I typed ‘set timer to 15 minutes’ and sure enough a clock started counting down. [Been using that for months, but wanted to share that with you.]

So this blog post is my first work segment.

What other ones have I planned for?

  1. Explore a self-publishing resource I signed up for.
  2. Mindmap to flesh out new book ideas.
  3. Type!! I have tons of content in my notebooks and I feel the need to digitize them. I believe in a previous post I shared a photo of a pile of notebooks that have collected dust over the last year. In there lies a trove [not ready to call it a treasure trove] of ideas that need revisiting.
  4. Publish my Writing Warmups book to Kindle.
  5. Stand over the slow bathroom sink drain and ponder what could go wrong if I dive into that project myself.

Challenges to my experiment?

— My pup who is coming off emergency surgery and needs my vigilant eye to ensure he doesn’t undo the post-op stitchery. He is currently in deep REM state and whimper-barking at some dream-state rodent interloper.

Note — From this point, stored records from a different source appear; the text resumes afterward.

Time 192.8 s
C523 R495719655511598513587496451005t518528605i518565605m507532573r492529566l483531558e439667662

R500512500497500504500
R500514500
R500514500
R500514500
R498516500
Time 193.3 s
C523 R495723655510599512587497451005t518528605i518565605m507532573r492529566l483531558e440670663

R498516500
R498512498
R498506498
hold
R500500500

— Need for a nap. Been sleeping on the couch for the last ten days to continue the dog-watch…and tending to his 1:00 AM, 3:00 AM, 5:00 AM backyard visits. [Medications mess up his usual sleep through the night routine.]

— The infernal need to check email.


Update: I have two minutes left in this blog post…You can only hope I’ll pare this down, right?

Back to the to-do list…

  1. Most likely revisit the above items for additional quarter-hour stints.
  2. Morning pages.
  3. Reading from Show Your Work, Making Ideas Happen, Unthink, The Report Card, and Using WordPress.
  4. Check in with flippedlifestyle.com.
  5. Add a blog post to  ednotions.wordpress.com .

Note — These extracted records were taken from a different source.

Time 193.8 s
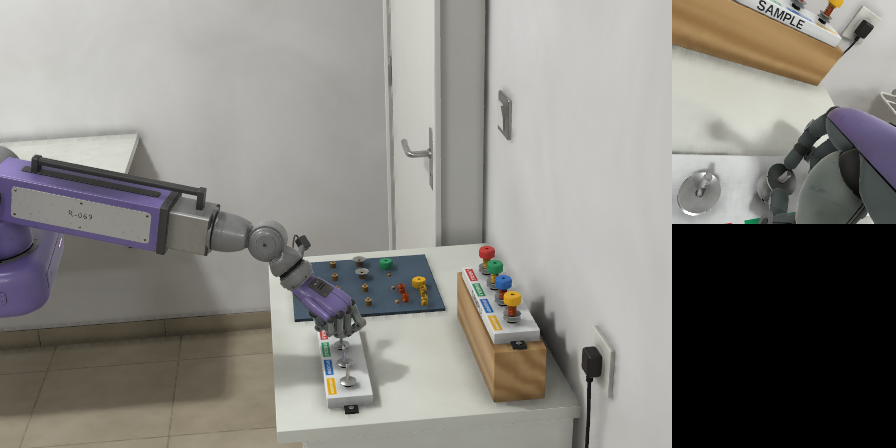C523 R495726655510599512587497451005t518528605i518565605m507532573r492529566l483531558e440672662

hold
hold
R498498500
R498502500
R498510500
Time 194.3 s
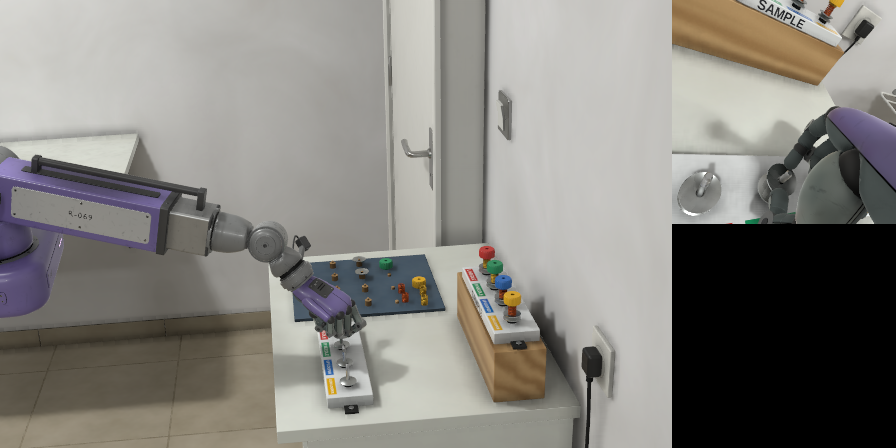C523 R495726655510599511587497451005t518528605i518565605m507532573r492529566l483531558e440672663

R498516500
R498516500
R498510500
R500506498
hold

Okay, the timer went off and I did some polishing of this. Time to publish and move on to morning pages. Though, of course, there’s the dog…

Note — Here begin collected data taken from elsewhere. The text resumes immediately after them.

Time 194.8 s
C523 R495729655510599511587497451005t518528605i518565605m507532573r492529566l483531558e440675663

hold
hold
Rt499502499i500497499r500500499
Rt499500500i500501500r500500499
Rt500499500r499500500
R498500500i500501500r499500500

Will let my thousands [dozens?] [pair?] of readers know how this worked out.

An epiphany…

Character Lightbulbs Represents Power Source And Concepts 3d Ren

 

I’m 15 minutes past the 15-minute goal. I’ll take this as a good sign…that I can extend my attention span a little further when I need to. [image from blogpiks.com

For the time being, I prefer to not interpret it as inserting distraction into my workday. ;-]

 

Procrastination (some perspectives)

 

  1. Steven Pressfield’s top 12 tips on overcoming procrastination. [Thank you, Write to Done.]
  2. From Austin Kleon’s Steal Like an Artist: via Jessica Hische – “The work you do while you procrastinate is probably the work you should be doing for the rest of your life.”
  3. Todd Henry on coping with procrastination

 

Rabbit Holes and Procrastination

Sat down to write my morning pages.
A good sign: It was actually morning.

Read an article on procrastination and, armed with a number of coping strategies, promptly procrastinated for 40 minutes.
[And really, was reading the article itself an act of procrastination? It’s ugly out there in the land of put-offs. So many unresolved issues…]

rabbit_ferreting

Follow me on my tumble down the rabbit hole:

Email from my nephew led to…
∼ Tongue-in-cheek video about the dreariness of the month of February led to…
∼ Tongue-in-cheek video about graffiti in the St. Louis area led to…
∼ Video interview featuring the wife of a slain St. Louis area police officer [I really need to turn off the YouTube ads/related videos** led to…
∼ News footage immediately after his shooting led to…
∼ News article about the shooting suspect’s distraught father

I shook myself away from that heartbreaking thread and ventured back to my email, which led to…
∼ Khan Academy update on Pixar’s quality exploration of storytelling, which led to…
∼ One segment’s inspiration to use our own storytelling superpower: our personal perspective, which led to…
∼ a lesson from Pixar artists on shading [I shared that with my wife, an art teacher.]

Was it a productive 40 minutes?
Well, I’m at least writing about my procrastination. (Classic rationalization, but it works for me…)
Still, as I confessed on my previous word cloud post

** I use safeshare.tv to clean up a YouTube screen for me, though it requires a few steps.]